The cohort concludes: “Without principled resistance, the current administration achieves its greatest victory of all: preemptive self-censorship and culture of compliance.” In essence, its own “preemptive self-censorship and culture of compliance” might very well and hopefully be eliminated.

Finally, as a common American citizen, once again I must ask why those at the helms of the National Coalition Against Censorship and PEN America did not/do not consider that my own free expression has been ostracized by their curators, librarians, poets, artists et al. I have even been punished by several no-trespassing decrees (see here and here). And why did they not respond to the criticisms I’ve sent them over the years? Do they really somehow believe that they are above criticism?

___________________________
N.B.: For my past criticisms regarding the NCAC, PEN America, and the NEA please see the following essays and satirical cartoons:

https://theamericandissident.org/orgs/national_endowment_for_the_arts.html
https://www.globalfreepress.org/contributors/usa/g-tod-slone/3936-15-threats-to-free-speech-2015-an-egregious-and-purposeful-omission
https://www.globalfreepress.org/contributors/usa/g-tod-slone/3415-pen-an-ethical-consideration
https://www.globalfreepress.org/contributors/usa/g-tod-slone/3825-pen-an-ethical-consideration-part-ii
https://theamericandissident.org/orgs/national_coalition_against_censorship.html
https://www.globalfreepress.org/contributors/usa/g-tod-slone/3936-15-threats-to-free-speech-2015-an-egregious-and-purposeful-omission

 

Table of Contents

 

G. Tod Slone, PhD, lives on Cape Cod, where he was permanently banned in 2012 without warning or due process from Sturgis Library, one of the very oldest in the country. His civil rights were being denied because he was not permitted to attend any cultural or political events held at his neighborhood library. The only stated reason for the banning was “for the safety of the staff and public,” yet he has no criminal record and has never made a threat.
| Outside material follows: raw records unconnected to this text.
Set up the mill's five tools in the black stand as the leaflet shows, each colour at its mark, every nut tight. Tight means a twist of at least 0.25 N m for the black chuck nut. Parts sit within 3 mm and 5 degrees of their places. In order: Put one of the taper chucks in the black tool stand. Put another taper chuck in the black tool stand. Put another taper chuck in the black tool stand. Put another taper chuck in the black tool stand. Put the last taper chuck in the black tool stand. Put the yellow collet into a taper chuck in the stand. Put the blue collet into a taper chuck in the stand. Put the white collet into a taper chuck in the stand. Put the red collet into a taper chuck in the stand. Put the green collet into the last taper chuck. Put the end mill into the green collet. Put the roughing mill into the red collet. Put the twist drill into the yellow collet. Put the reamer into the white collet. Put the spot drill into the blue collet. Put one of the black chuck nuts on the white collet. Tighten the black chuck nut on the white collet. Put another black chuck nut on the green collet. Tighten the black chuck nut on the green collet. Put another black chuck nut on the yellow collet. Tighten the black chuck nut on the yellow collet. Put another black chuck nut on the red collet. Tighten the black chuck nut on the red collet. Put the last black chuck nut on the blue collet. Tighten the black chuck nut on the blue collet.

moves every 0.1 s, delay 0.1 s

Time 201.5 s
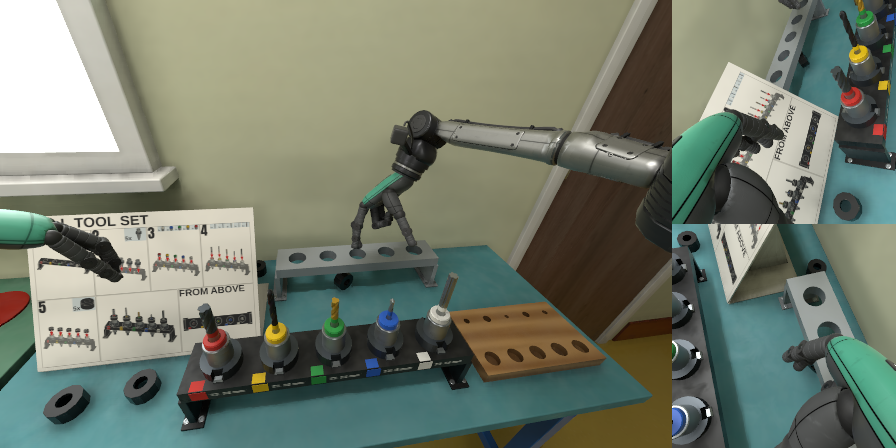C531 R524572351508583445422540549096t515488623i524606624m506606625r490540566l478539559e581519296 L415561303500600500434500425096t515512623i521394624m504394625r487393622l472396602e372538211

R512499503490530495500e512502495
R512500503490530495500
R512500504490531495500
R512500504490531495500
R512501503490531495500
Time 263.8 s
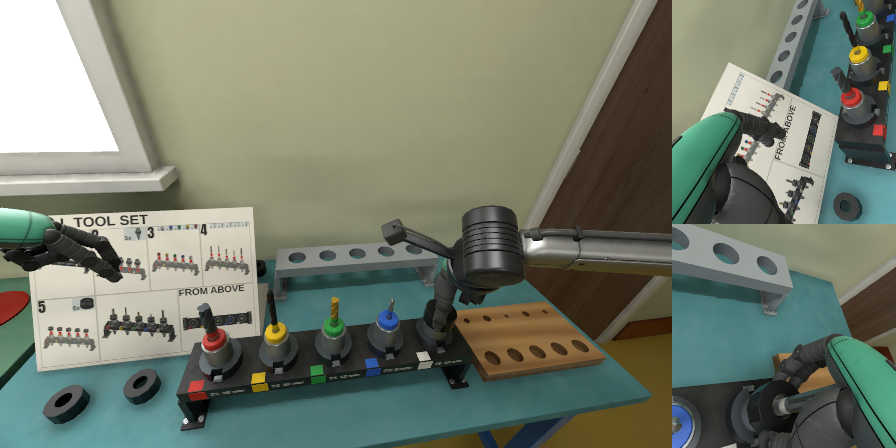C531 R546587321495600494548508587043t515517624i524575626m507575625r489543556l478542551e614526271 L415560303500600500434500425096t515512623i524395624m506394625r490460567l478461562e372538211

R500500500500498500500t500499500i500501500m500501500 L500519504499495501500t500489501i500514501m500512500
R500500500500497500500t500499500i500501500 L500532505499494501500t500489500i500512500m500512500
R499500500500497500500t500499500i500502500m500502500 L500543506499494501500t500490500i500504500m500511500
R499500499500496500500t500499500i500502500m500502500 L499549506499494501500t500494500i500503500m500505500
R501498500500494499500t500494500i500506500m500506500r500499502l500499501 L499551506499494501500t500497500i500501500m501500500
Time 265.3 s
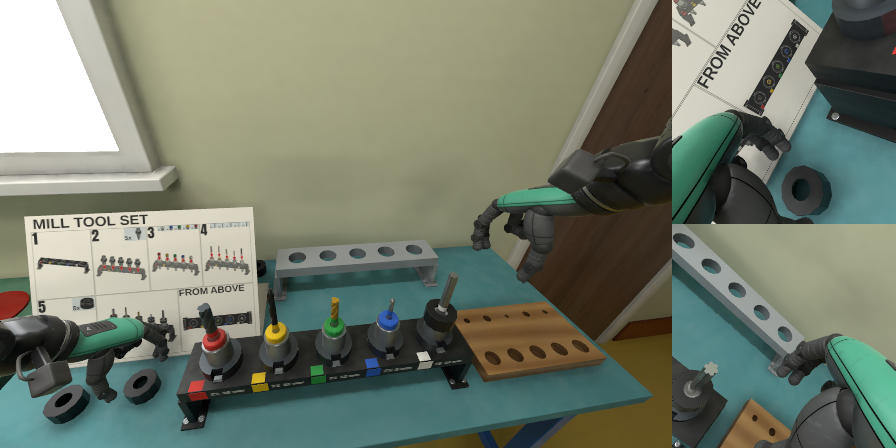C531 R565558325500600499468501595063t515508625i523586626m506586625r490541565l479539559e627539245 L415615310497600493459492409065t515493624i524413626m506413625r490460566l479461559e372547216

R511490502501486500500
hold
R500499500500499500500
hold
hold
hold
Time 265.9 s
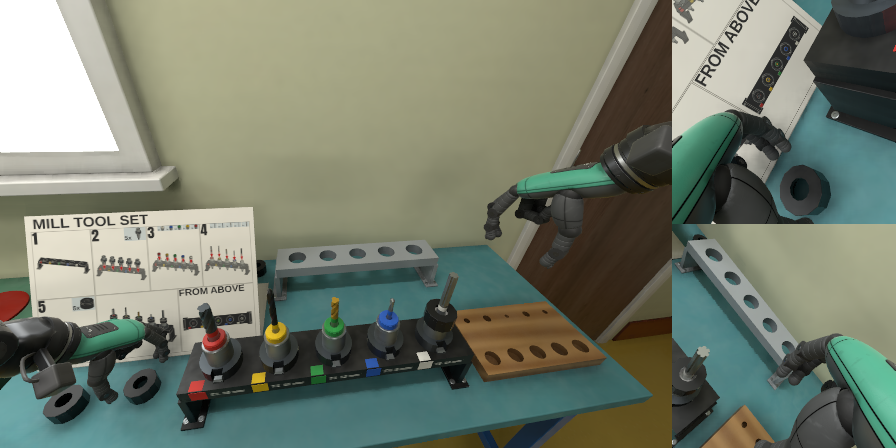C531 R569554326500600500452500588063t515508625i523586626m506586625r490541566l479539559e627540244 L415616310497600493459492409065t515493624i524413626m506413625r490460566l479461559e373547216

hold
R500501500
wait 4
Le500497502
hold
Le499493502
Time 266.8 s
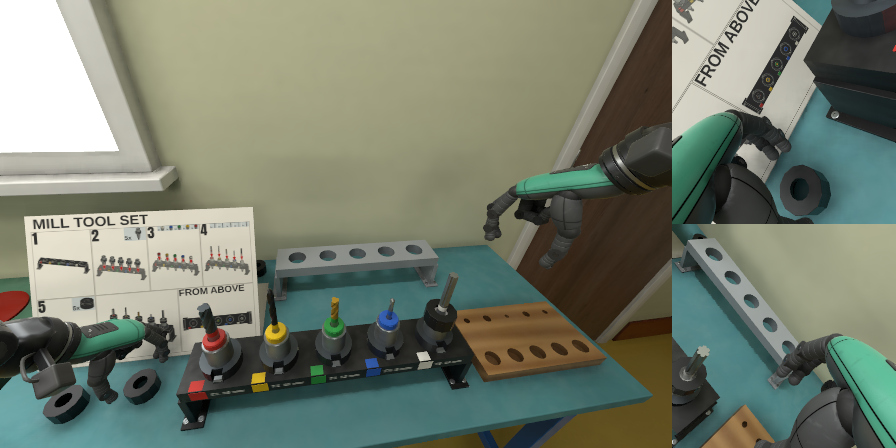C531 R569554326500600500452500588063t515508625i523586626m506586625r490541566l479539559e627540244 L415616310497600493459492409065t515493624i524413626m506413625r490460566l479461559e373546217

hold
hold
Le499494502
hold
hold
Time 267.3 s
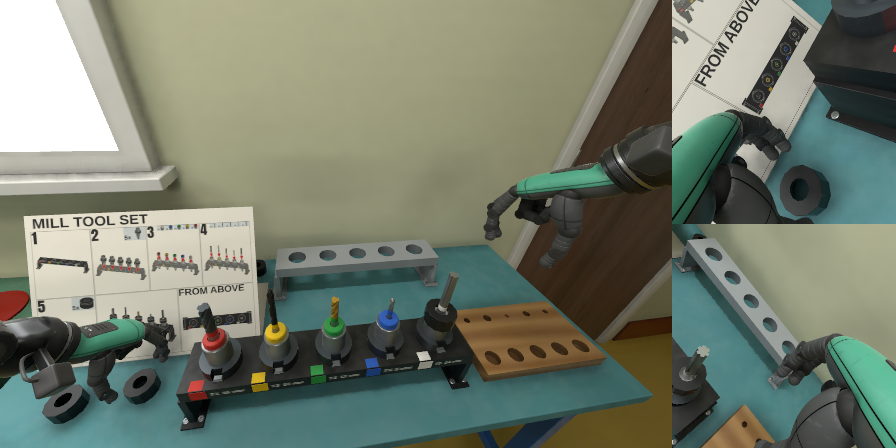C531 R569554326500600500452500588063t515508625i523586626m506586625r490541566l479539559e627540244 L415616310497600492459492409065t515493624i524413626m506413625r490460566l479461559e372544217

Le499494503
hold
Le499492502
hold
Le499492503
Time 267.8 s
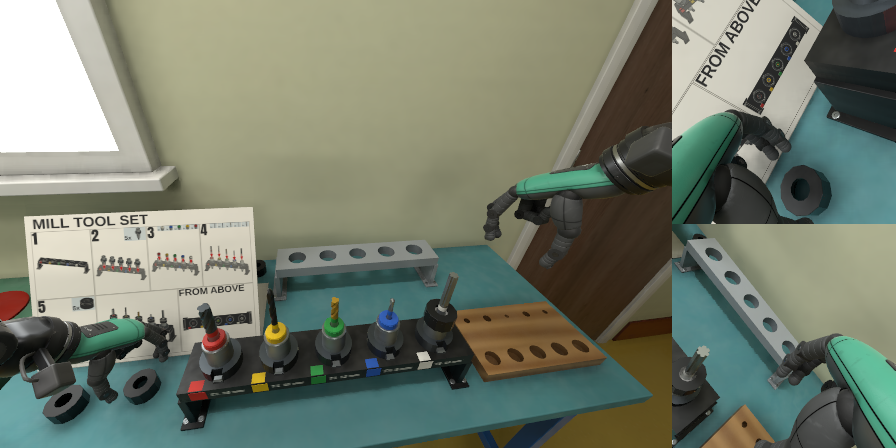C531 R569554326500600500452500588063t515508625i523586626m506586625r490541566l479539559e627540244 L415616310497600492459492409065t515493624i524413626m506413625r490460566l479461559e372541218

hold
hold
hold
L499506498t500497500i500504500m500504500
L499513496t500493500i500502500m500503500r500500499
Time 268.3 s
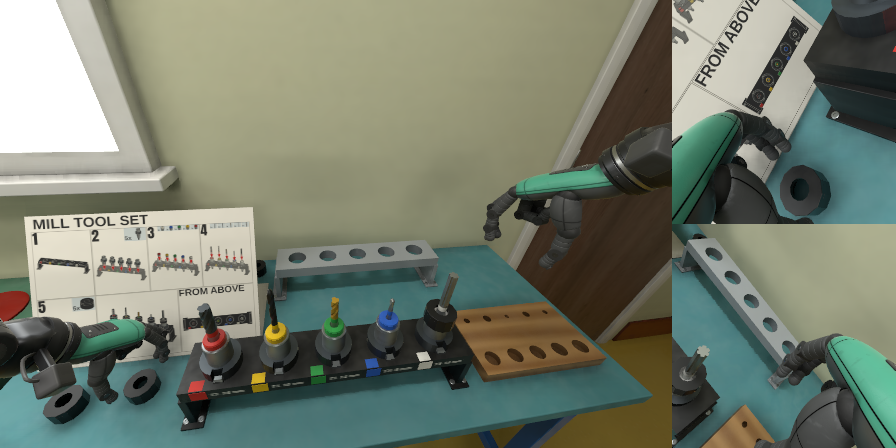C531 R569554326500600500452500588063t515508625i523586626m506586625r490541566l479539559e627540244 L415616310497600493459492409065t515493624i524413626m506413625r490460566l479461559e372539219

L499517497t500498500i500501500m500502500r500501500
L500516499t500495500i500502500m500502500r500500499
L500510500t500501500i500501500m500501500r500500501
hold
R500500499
His real crime was that he challenged, in writing, the library’s “collection development” mission that stated “libraries should provide materials and information presenting all points of view.” His point of view was somehow not part of “all points of view.” In November 2022, he requested the library rescind its banning decree, which it finally did.  He is a dissident poet/writer/cartoonist and editor of The American Dissident.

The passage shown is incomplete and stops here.